Com uma trajectória invulgar, Farioli começou como analista de vídeo e treinador de guarda-redes antes de afirmar-se, ainda jovem, mas sempre pressionado pelo tempo na vontade de construir o seu percurso. O italiano de 36 anos, de quem se aguardam feitos vitoriosos no reino do Dragão, já mostra sinais promissores na liderança e na proposta de jogo, trazendo na bagagem experiências adquiridas na Turquia, em França e nos Países Baixos, onde comandou o histórico Ajax. Numa leitura do legado e da personalidade de Francesco Farioli, surgem múltiplos motivos de admiração e surpresa, segundo Massimiliano Magliulo, que o treinou no Margine Coperta, em Pistoia, e no Freccia Azzurra, em Pisa, nos escalões de formação, quando Farioli ainda procurava entender o seu futuro como jogador.
O encontro entre as sensibilidades e ambições deu-se entre os 15 e os 17 anos daquele que hoje amplia as expectativas no Porto. “Francesco era um líder desde criança, um trabalhador e alguém extremamente inteligente. Era um dos primeiros a incentivar os colegas nos treinos, mesmo passando menos tempo com o todo do grupo, porque passava mais tempo entre os guarda-redes. Tinha um perfil carismático e queria sempre vencer”, descreve Magliulo, de 52 anos, atualmente treinador do Pontedera Primavera. A relação prolongou-se por três anos e Magliulo é apontado como um dos primeiros mentores de Farioli; outro mentor seria, mais tarde, Roberto De Zerbi. “Gostava imenso dele, da sua forma de estar, sempre sorridente e sempre positivo. A nossa relação foi sempre excelente, acompanhei o início da sua trajectória e falávamos frequentemente. Com o tempo fomos falando menos, fruto da agenda e dos seus compromissos, mas, ainda hoje, trocamos ideias ocasionalmente”, revela.
Magliulo sublinha a ambição de comando e a capacidade de aprendizagem acelerada. “O seu sonho sempre foi ser treinador. Começou por ser analista de vídeo do De Zerbi, quando o analista ainda não existia. Foi descoberto, por acaso, pelo próprio De Zerbi, que ficou impressionado com as suas considerações tácticas num canal YouTube”, conta, explicando como esse percurso académico e prático lhe valeu uma base sólida. “Escreveu sobre os movimentos do Foggia de De Zerbi, envolvendo cortes e setas. Isso foi parar à mesa de De Zerbi. Passado algum tempo, junta-se a ele, de analista e treinador de guarda-redes. Farioli sempre quis ser treinador. Direi que a sua empatia e carisma o ajudaram bastante, para além de muito estudo e grande força de vontade, que o fez estudar várias línguas”, elogia, lembrando também a excelente relação do filho com Farioli durante o período em que este liderou o Margine Coperta.

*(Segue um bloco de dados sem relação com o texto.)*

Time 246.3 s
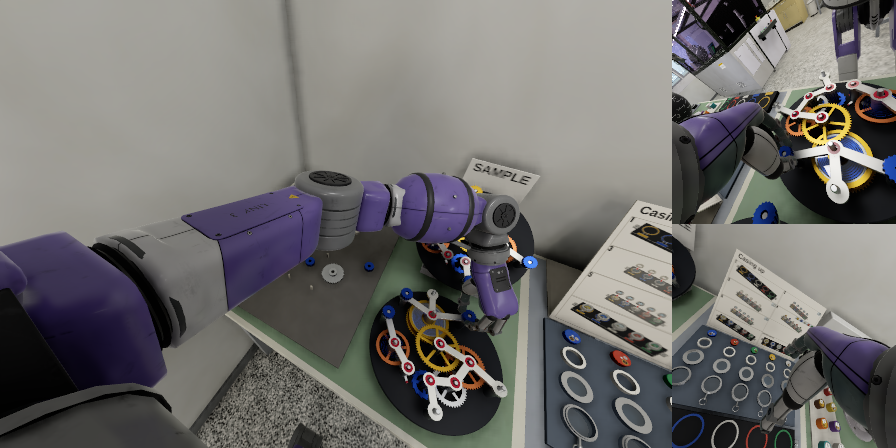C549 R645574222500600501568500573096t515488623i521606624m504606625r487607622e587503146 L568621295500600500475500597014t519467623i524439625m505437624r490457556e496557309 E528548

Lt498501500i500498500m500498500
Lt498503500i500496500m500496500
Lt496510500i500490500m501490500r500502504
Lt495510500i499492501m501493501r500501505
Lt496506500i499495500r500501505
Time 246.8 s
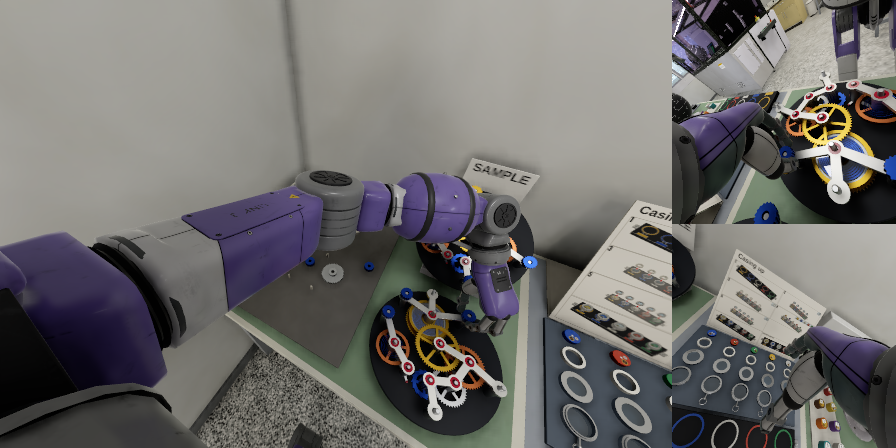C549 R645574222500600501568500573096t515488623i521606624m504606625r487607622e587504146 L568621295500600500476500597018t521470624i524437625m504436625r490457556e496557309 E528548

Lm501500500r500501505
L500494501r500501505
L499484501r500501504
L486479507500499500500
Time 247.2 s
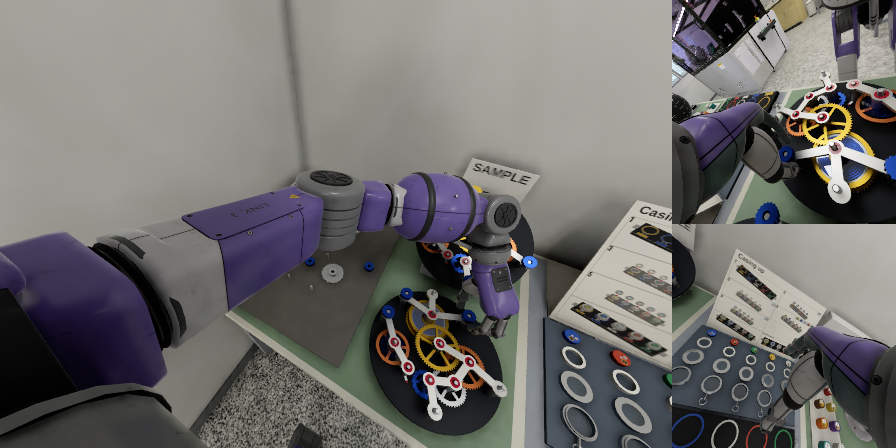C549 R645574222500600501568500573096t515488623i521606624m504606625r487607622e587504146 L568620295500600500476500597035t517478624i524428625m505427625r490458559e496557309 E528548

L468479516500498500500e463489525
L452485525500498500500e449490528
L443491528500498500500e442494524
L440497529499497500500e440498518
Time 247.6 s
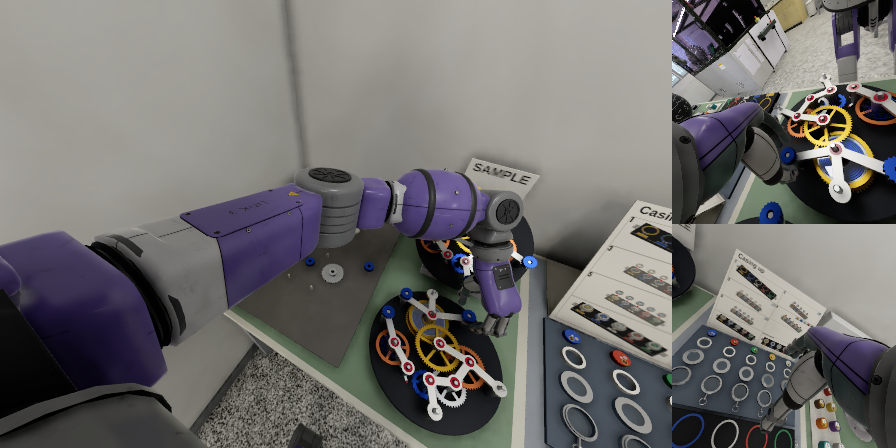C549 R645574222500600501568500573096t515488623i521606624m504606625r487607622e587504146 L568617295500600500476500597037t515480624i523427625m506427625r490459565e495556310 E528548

A ousadia ofensiva do guarda-redes
Valente, determinado e apreciador da beleza e do risco, Farioli deixou desde cedo perceptíveis as suas ambições. Magliulo narra um episódio que ilustra como as vivências de jogador influenciaram a sua atitude enquanto treinador. “É algo que dá para ver como a sua experiência mais jovem se repercutiu no treinador. Lembro uma meia-final que disputávamos, o jogo estava 1-1 aos 90 minutos, e tivemos um canto a nosso favor. Eu mandei-o para a frente, mesmo sendo pequeno. E não foi preciso que lhe dissesse duas vezes. Foi logo lá à frente para saltar e, certo é, cabeceou à barra. Na recarga, um defesa nosso conseguiu marcar o golo que nos levou à final”, recorda, relacionando esse espírito com um episódio posterior em 2017. “Ele já era treinador de guarda-redes no Benevento e, com o jogo 1-2, aos 90+5, ele manda, por iniciativa própria, o guarda-redes, que era Brignoli, para a área contrária. Ele chega lá, marca e faz o 2-2, de cabeça. Ligou-me nessa noite a dizer que se tinha lembrado da vez que o tinha mandado para a frente”, acrescenta Max Magliulo.
Filosofia e sede de conhecimento
Farioli comunica com clareza, é obsessivo nos detalhes e mostra um pensamento inquieto, traços que muitos associam a uma insaciável sede de saber, conjugada com vivências diversas. Tudo isto alimenta a liderança do “filósofo” Francesco Farioli. O seu interesse académico concretizou-se em 2013: “Os seus pais sempre me disseram que ele era muito estudioso. Sinceramente, não estou a par das razões que o levaram à Filosofia, sempre pensei que fosse pelos seus conceitos de beleza e conhecimento, até porque associou o curso às ideias do futebol na tese que apresentou”, conclui Magliulo.